Lets take a light bubbly kubernetes project like arkade retro gaming and ramp up the fun by adding monitoring! Bleck. Seriously though, I’d like to learn more about monitoring a kubernetes cluster so lets get started. Today (erm this week) I’ll build that into my home cluster.
Setup
I recently setup the grafana/prometheus combination to monitor my main server. The server runs pretty idle, and never really gets overloaded. I do want to monitor drive temps on the server RAID. I also want to monitor network usage of the WAN NIC just to compare with the usage report from my ISP.

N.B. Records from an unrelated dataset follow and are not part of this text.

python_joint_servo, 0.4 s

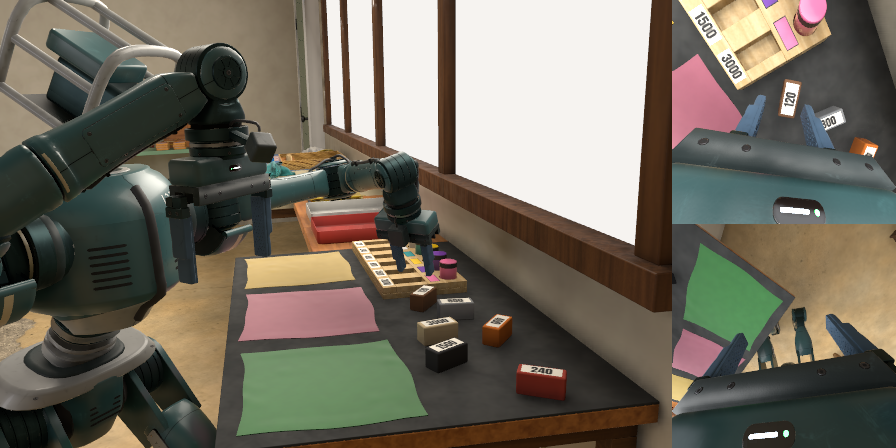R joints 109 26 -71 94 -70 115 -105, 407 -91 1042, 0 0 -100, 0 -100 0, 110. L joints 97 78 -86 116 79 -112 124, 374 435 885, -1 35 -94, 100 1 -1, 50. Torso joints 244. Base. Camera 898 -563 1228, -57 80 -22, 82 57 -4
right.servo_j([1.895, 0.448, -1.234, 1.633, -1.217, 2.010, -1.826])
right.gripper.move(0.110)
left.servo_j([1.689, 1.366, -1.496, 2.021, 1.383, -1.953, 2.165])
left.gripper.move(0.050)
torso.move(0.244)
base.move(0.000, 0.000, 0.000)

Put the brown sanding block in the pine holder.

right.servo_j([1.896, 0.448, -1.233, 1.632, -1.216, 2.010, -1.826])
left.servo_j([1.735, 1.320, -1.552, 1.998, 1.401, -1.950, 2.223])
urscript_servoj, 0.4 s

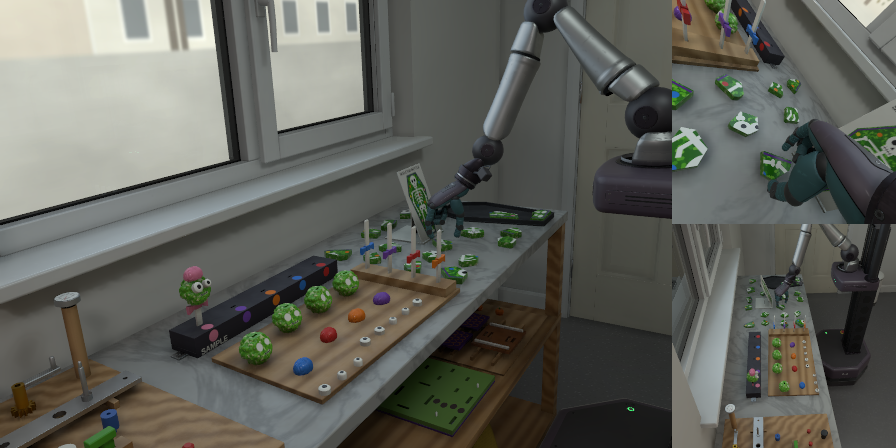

To get the network monitor, I setup a custom vnstat -> telegraf -> prometheus chain which was sort of interesting (but *really* not required for my cluster – so skip over if you want). The kubernetes content you crave continues below…
vnstat
$ sudo apt install vnstat $ systemctl enable vnstat $ systemctl start vnstat
I played with vnstat commands for a while to reduce the number of interfaces it was tracking:
$ sudo vnstat --remove --iface gar0 --force
$ sudo vnstat --add --iface wan
$ sudo vnstat --add --iface lan
...
$ vnstat wan -m
wan / monthly
month rx | tx | total | avg. rate
------------------------+-------------+-------------+---------------
2025-08 99.15 GiB | 23.86 GiB | 123.01 GiB | 394.52 kbit/s
2025-09 394.20 GiB | 169.98 GiB | 564.18 GiB | 21.31 Mbit/s
------------------------+-------------+-------------+---------------
estimated 4.39 TiB | 1.89 TiB | 6.28 TiB |
Let that run for a while and soon you can dump traffic stats for the various NICs in the linux box. Side note my linux server is my router so I’ve got my interface adapters renamed ‘wan’, ‘lan’, ‘wifi’ etc. depending on what they are connected to. ‘wan’ is external traffic to the modem. ‘lan’ is all internal traffic (lan is a bridge). ‘wifi’ goes off to my wireless access point (wifi lives in the lan bridge).
telegraf
Now setup telegraf to scrape the vnstat reports and feed them to prometheus.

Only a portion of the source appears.